Вопрос этот был совершенно неожидан для меня. Я растерялась…
– Не знаю, право…
Лицо отца несколько нахмурилось.
– Очень жаль, – ответил он, – а я думал, что можешь.
– Ты слишком многого требуешь от меня. Вот подожди, со временем, когда будет опыт, – сыграю.
– Вот в том-то и беда, что Орлеанскую деву играют в пятьдесят лет, а ей восемнадцать. Опыт – это, конечно, неплохо, но не в этом дело, прежде всего надо иметь талант, тогда и в восемнадцать лет сыграешь не хуже, чем в пятьдесят. Вот меня спросил мой первый антрепренер – Семенов-Самарский, – могу ли я в одну ночь приготовить роль Стольника в опере «Галька», и я сказал, что могу, и спел, как говорили, недурно, а было мне тогда восемнадцать лет. Ну, а работать, конечно, нужно всегда.
Он помолчал.
Возразить мне было нечего – отец был прав.
– Ладно… Пойду погляжу, как малыши спят. – И он пошел в детскую к младшим братьям и сестре.
Мы с сестрой Лидой вскочили с кроватей и побежали за ним.
В детской было тихо, горел ночник.
Отец подошел к кровати брата Бориса, ему было двенадцать лет. Это был любимец отца, очень способный к рисованию мальчик. Способность эта отцу нравилась, и он мечтал, чтоб Борис стал художником, что впоследствии и осуществилось.
Шаги отца разбудили детей, они хором закричали:
– Папа!.. – и тут же стали просить его рассказать сказку про «Мишку на деревянной ноге».
– Ну, что ж, сказку я вам, пожалуй, расскажу, только вперед хочу спросить Борьку, может ли он нарисовать мой портрет, да так, чтоб я был похож. Ну, можешь? – обратился он к сыну.

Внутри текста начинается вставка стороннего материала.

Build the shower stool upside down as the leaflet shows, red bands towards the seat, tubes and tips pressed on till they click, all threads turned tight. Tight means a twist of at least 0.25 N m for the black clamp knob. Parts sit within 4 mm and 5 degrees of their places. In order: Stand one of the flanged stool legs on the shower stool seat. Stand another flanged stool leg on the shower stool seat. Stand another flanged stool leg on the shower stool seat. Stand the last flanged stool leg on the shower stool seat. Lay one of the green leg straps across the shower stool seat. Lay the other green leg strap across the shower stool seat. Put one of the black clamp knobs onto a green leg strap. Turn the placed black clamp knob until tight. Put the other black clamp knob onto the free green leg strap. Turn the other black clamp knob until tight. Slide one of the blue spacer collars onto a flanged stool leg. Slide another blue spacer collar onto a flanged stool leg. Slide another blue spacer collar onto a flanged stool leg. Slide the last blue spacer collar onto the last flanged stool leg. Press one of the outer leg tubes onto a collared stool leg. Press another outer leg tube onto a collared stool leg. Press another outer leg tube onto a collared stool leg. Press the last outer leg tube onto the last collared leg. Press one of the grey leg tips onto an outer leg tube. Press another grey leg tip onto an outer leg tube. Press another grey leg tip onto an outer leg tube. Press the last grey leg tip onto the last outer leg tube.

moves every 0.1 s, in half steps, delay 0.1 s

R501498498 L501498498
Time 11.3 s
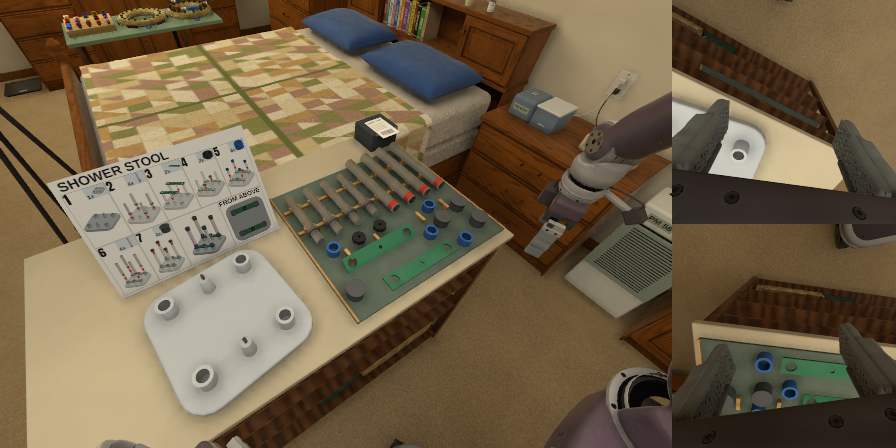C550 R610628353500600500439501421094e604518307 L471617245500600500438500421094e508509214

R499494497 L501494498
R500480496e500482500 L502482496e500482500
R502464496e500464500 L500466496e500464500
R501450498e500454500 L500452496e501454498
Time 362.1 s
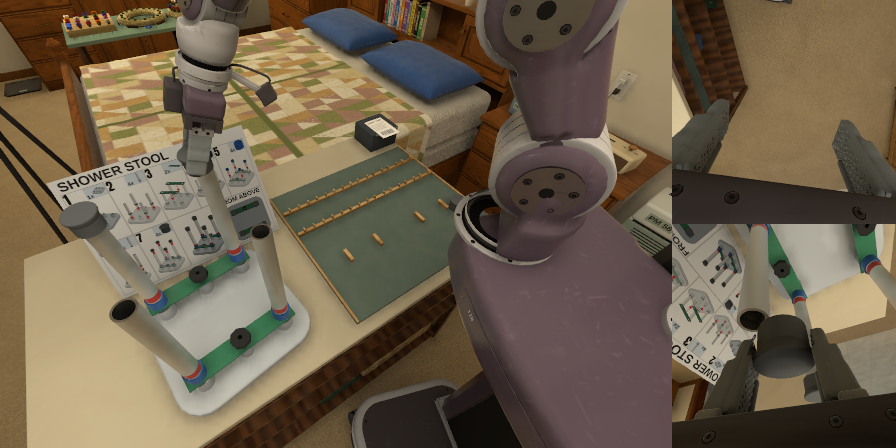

– Не знаю, – нерешительно протянул он.
– Вот в том-то и беда, что вы ни черта не знаете, – вдруг вспылил отец. – Надо знать!
Он нервно прошелся по комнате. Мы все притихли и замолчали. Заметив наше смущение, отец вдруг улыбнулся.

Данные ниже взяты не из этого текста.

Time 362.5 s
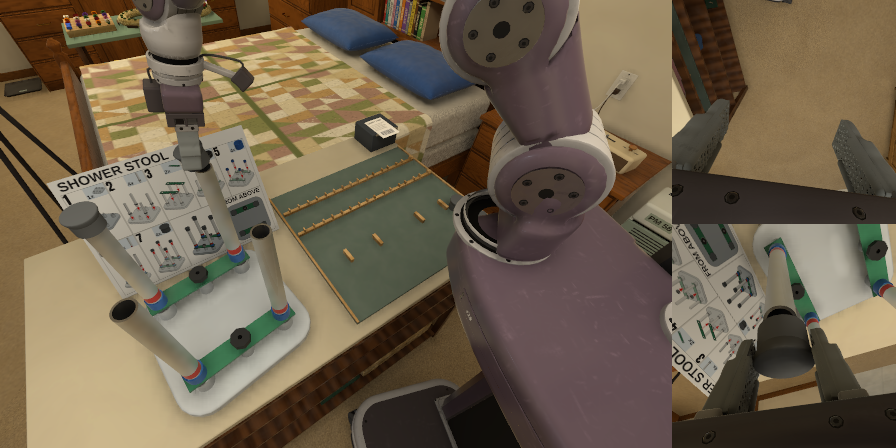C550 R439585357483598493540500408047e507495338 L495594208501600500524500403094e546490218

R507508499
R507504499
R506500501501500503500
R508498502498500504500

– Ну ладно, нечего нос вешать. Слушайте лучше сказку.
Он начал рассказывать старинную народную сказку о том, как охотники поймали в капкан Мишку. <…>
На шум и возню, поднявшуюся в детской, пришла снизу мать.
– Что у вас тут происходит, в чем дело? – Но, увидев отца, воскликнула:
– Фёдор, что это, ведь детям надо спать, да и ты устал…
– А ведь мать права, – ответил отец. – Айда все по кроватям!
На минуту мать зажгла свет, и вдруг отцу попался на глаза стоявший у нас в детской бюст Пушкина:
– А вот Пушкина я с собой возьму, пусть будет у меня в комнате. Вот мне уж и не будет скучно, – и, спев нам по-итальянски из «Севильского цирюльника»: «Доброй ночи вам желаю, доброй ночи, доброй ночи»… – он бережно понес бюст к себе в комнату.